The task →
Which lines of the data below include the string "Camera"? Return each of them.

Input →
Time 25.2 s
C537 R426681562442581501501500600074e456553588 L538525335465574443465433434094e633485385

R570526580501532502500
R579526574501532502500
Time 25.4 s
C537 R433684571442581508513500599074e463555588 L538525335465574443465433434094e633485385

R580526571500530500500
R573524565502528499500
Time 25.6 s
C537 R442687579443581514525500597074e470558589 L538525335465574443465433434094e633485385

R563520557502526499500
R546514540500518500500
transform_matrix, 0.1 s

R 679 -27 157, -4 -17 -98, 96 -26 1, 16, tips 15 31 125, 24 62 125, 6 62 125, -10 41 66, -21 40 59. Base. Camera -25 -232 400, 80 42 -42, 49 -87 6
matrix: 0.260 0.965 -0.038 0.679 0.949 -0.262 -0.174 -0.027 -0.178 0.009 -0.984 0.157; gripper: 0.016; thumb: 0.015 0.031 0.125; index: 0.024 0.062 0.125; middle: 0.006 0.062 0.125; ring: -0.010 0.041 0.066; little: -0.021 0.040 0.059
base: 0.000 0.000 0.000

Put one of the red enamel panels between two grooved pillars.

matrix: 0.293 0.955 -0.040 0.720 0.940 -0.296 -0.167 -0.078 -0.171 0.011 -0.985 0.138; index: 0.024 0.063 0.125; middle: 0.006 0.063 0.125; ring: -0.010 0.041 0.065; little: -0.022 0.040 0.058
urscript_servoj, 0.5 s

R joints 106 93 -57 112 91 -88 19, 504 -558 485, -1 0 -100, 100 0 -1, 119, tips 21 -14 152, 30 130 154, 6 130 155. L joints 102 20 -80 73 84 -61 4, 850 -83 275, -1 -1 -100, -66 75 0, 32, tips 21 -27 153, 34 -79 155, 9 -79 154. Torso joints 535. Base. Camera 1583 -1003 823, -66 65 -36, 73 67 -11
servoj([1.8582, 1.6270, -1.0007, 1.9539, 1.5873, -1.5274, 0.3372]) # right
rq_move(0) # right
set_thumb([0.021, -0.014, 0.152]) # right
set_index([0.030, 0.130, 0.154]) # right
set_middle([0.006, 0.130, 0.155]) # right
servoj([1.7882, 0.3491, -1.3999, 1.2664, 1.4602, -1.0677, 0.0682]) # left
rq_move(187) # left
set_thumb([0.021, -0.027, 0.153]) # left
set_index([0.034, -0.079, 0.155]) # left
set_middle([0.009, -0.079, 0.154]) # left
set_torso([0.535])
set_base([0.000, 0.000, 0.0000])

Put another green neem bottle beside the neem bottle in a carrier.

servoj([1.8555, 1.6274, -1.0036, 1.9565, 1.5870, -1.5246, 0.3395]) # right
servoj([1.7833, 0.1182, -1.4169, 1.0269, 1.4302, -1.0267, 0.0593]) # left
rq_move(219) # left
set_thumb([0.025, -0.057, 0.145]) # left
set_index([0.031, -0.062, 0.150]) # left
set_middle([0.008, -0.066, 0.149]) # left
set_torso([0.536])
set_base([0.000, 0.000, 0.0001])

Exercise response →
R 679 -27 157, -4 -17 -98, 96 -26 1, 16, tips 15 31 125, 24 62 125, 6 62 125, -10 41 66, -21 40 59. Base. Camera -25 -232 400, 80 42 -42, 49 -87 6
R joints 106 93 -57 112 91 -88 19, 504 -558 485, -1 0 -100, 100 0 -1, 119, tips 21 -14 152, 30 130 154, 6 130 155. L joints 102 20 -80 73 84 -61 4, 850 -83 275, -1 -1 -100, -66 75 0, 32, tips 21 -27 153, 34 -79 155, 9 -79 154. Torso joints 535. Base. Camera 1583 -1003 823, -66 65 -36, 73 67 -11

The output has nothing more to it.